流石の俺でも場所を選ぶぐらいの判断はできる。
「なんで……なんでわたしとしてくれないの?ねーなんで?」
と前川さんは俺の胸に自分の胸を当てながらいう。
やはり今日は、前川さんの様子がおかしい。
「別にしたくないわけではないよ。

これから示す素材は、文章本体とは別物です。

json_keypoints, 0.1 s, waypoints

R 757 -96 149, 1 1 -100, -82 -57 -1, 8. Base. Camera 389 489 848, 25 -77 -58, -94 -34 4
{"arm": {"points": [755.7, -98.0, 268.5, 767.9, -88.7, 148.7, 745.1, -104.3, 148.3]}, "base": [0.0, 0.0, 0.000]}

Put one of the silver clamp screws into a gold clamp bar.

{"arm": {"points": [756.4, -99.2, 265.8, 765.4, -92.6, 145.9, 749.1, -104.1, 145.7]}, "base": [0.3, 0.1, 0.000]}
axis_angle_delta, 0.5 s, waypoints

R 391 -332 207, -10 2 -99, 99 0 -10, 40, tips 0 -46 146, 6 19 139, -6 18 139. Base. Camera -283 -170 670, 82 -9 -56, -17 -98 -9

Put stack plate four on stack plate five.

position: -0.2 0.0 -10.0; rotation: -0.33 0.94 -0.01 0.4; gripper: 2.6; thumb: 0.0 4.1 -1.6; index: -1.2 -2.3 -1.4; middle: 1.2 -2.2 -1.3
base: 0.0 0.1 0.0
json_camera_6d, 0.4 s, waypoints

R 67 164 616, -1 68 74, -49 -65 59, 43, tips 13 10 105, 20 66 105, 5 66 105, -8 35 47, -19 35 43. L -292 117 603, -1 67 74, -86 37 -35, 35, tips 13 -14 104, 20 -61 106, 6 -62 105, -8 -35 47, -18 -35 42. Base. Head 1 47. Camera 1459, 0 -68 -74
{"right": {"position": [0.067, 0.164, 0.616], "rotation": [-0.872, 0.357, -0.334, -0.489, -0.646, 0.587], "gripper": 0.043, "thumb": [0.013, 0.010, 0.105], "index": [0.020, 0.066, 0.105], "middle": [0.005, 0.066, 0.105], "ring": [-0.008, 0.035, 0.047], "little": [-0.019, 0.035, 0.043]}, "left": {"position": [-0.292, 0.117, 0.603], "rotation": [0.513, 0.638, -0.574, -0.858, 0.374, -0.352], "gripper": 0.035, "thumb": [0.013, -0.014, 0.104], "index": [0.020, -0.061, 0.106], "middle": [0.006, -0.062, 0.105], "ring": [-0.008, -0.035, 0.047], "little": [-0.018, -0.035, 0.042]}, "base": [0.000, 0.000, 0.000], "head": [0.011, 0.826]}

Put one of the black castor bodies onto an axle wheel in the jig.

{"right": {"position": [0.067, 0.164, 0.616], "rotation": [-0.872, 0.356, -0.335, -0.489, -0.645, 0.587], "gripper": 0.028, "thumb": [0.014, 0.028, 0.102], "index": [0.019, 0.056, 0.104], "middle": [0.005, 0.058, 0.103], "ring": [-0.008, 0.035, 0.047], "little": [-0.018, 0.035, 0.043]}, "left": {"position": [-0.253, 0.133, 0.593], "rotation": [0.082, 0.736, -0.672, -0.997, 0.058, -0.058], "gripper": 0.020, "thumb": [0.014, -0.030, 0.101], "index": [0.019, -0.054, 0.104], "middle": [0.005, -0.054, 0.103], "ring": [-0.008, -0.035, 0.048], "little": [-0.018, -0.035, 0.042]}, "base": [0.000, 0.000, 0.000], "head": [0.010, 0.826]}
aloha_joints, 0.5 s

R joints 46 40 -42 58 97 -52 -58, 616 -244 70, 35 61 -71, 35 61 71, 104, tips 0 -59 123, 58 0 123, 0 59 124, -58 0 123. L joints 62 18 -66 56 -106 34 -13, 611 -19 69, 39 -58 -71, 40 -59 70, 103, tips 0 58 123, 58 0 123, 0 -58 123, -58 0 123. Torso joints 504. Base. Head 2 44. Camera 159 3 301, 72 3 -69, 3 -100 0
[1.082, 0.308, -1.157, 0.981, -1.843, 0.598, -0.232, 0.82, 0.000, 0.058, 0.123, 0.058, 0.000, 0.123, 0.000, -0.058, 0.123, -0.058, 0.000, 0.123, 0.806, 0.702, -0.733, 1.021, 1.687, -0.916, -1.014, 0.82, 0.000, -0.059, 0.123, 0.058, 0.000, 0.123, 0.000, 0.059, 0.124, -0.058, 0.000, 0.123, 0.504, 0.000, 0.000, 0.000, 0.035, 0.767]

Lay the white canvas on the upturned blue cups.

場所は選ぼうって話でしょ?」
こんなことを前川さんが来るたびしてたら俺自身も自分を抑えられるかわからない。
それこそ俺と前川さんの関係、さらには楠さんとの関係まで壊れかねないのだ。
それだけならまだしも、前川さんが周りから色々思われるようになったり、楠さんの夢に影響が出てしまうのだけはどうしても俺は嫌だった。
「じゃ〜今日は早めに切り上げて、わたしの家に行こ」
と前川さんはいう。
今日はしっかり部活動がやりたかった。
だが、ここで断ってしまうと前川さんが暴走しかねない。
「わかった、あと1時間ぐらいは集中させてくれ、」
と俺がいう。
「やったー、邪魔しないようにするね」
と俺の上で跳ねて喜ぶ前川さん。
「え、何この状況、」
と菅原はいう。
――――――え……菅原?
俺と前川さんの会話に入って来た人物に目をやると、そこには表情が引き攣る菅原が立っていた。
「え、え、菅原くん?」
と前川さんも気が付いたのか俺の上で慌てふためく。
どうしよう、見られちゃった……と見るからに前川さんは動揺している。
そして、なぜか前川さんは俺に抱きついた。